El le respondió: “Deja que antes se sacien los hijos; no está bien tomar el pan de los hijos para tirárselo a los cachorros”. Pero ella le respondió: “Es verdad, Señor, pero los cachorros, debajo de la mesa, comen las migajas que dejan caer los hijos”. Entonces él le dijo: “A causa de lo que has dicho, puedes irte: el demonio ha salido de tu hija”. Ella regresó a su casa y encontró a la niña acostada en la cama y liberada del demonio.

 

 Marcos 7,24-30

“Jesús partió de allí”, allí es el lugar de la controversia que Jesus ha tenido con los fariseos. Este es el combate con las fuerzas del mal.

Tiro es una región pagana, los habitantes de Tiro son fenicios. Para el pensar de los judios la reputación de los mismos es de lo peor. Se los considera los menos considerado dentro de los paganos. Sin embargo hay promesas de salvavion para Tior. Ya en el Salmo 87 – 4 “Yo me acordaré de Rahab y de Babilonia entre los que me conocen;he aquí, Filistea y Tiro, con Etiopía” Vemos aquí una promesa de salvación para Tiro.

Jesús pasa para aquel lugar, el de los despreciados, pasa, quiere ser desapercibido pero no pued. Trata de guarddar silencio para que no haya confusión sobre su mesianismo. Pero, Jesús es luz y es inevitable que se vea, es imposible tapar la luz.

El silencio mesiánico que Jesús instala en la comunidad de los discípulos tiene una sola razón de ser: que ellos entienda bien que su mesianismo debe ser proclamado en kénosis, es decir, en la entrega de su vida en la cruz. Algo que queda claro, se confirma cuando el centurión dice al pie de la cruz “Verdaderamente este es el hijo de Dios”.

Todo el evangelio está proclamado para que encontremos en Cristo Jesús al hijo de Dios, pero no de cualquier manera sino a un mesías que se entrega en kénosis, no triunfal. La fuerza del poder de Dios está en la cruz.

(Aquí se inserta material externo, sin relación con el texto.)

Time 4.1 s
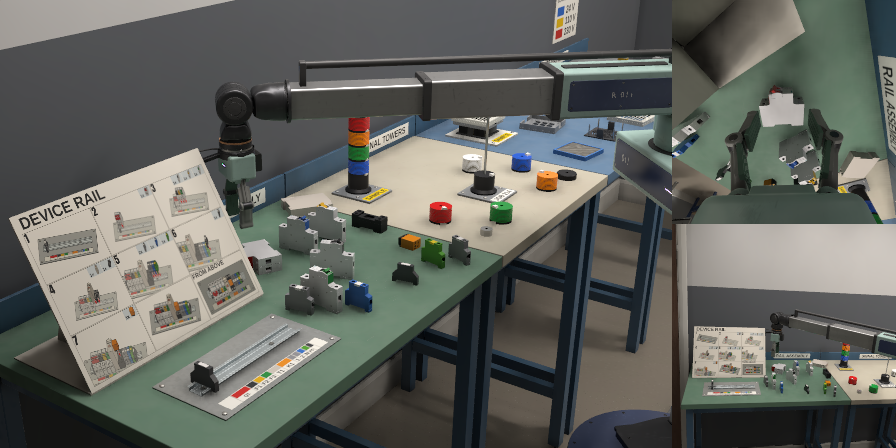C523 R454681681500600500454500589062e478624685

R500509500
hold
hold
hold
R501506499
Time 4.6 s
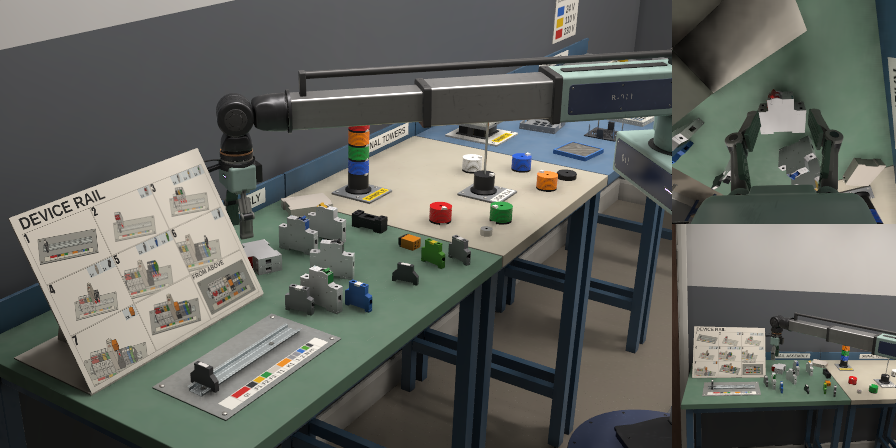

Aparecen en escena la mujer del lugar que está preocupada porque su hija está atormentada por el demonio, al igual que la hemorroisa, ella se pone de rodillas delante del Señor y le pide que libre a su hija. Ahí nos quedamos también nosotros, a los pies del Señor pidiéndole que haga lo que necesitamos. Le pedimos que nos lleve más allá, y le pedimos que vayamos de la mano de él que viene hasta aquí, donde nos encontramos, alejados de él. Teniendo la conciencia de que él supera las barreras que nosotros mismos le ponemos. Él se instala y nos muestra como obra con poder. A partir de ahí sentiremos que podemos ir más allá de nuestros pecados, de nuestras desesperanzas pero primero dejemos que él venga.